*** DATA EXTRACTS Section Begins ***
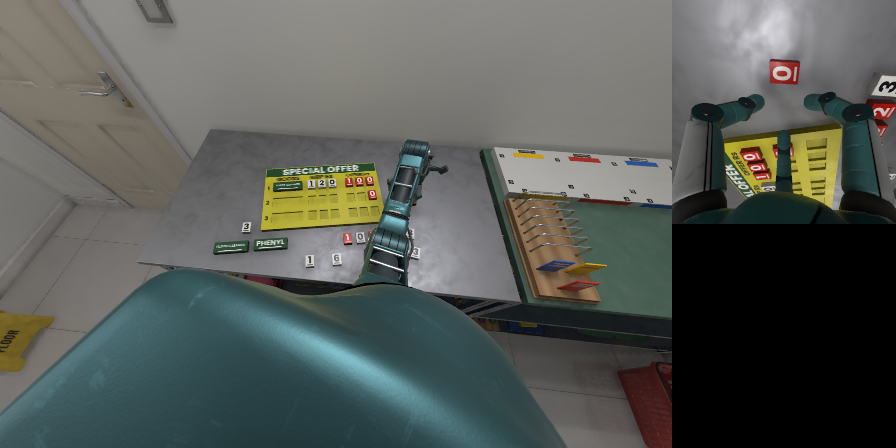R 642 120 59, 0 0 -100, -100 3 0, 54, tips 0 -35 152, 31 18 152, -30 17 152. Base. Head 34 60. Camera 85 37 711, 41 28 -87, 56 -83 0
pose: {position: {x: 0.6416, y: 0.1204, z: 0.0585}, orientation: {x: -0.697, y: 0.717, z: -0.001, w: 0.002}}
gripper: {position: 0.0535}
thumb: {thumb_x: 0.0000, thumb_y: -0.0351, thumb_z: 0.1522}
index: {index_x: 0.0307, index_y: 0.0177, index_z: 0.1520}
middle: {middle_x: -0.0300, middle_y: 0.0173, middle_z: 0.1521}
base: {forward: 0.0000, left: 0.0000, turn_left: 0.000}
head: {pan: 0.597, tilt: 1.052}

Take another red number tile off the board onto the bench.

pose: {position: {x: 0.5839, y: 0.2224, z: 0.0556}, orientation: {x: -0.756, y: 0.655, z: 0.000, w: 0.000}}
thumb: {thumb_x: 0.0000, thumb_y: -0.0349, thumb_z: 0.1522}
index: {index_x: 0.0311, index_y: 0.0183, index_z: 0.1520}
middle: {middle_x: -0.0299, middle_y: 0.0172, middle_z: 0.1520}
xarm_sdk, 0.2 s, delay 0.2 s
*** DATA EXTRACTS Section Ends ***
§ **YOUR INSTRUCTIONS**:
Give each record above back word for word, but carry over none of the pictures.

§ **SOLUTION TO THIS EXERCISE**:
R 642 120 59, 0 0 -100, -100 3 0, 54, tips 0 -35 152, 31 18 152, -30 17 152. Base. Head 34 60. Camera 85 37 711, 41 28 -87, 56 -83 0
pose: {position: {x: 0.6416, y: 0.1204, z: 0.0585}, orientation: {x: -0.697, y: 0.717, z: -0.001, w: 0.002}}
gripper: {position: 0.0535}
thumb: {thumb_x: 0.0000, thumb_y: -0.0351, thumb_z: 0.1522}
index: {index_x: 0.0307, index_y: 0.0177, index_z: 0.1520}
middle: {middle_x: -0.0300, middle_y: 0.0173, middle_z: 0.1521}
base: {forward: 0.0000, left: 0.0000, turn_left: 0.000}
head: {pan: 0.597, tilt: 1.052}

Take another red number tile off the board onto the bench.

pose: {position: {x: 0.5839, y: 0.2224, z: 0.0556}, orientation: {x: -0.756, y: 0.655, z: 0.000, w: 0.000}}
thumb: {thumb_x: 0.0000, thumb_y: -0.0349, thumb_z: 0.1522}
index: {index_x: 0.0311, index_y: 0.0183, index_z: 0.1520}
middle: {middle_x: -0.0299, middle_y: 0.0172, middle_z: 0.1520}
xarm_sdk, 0.2 s, delay 0.2 s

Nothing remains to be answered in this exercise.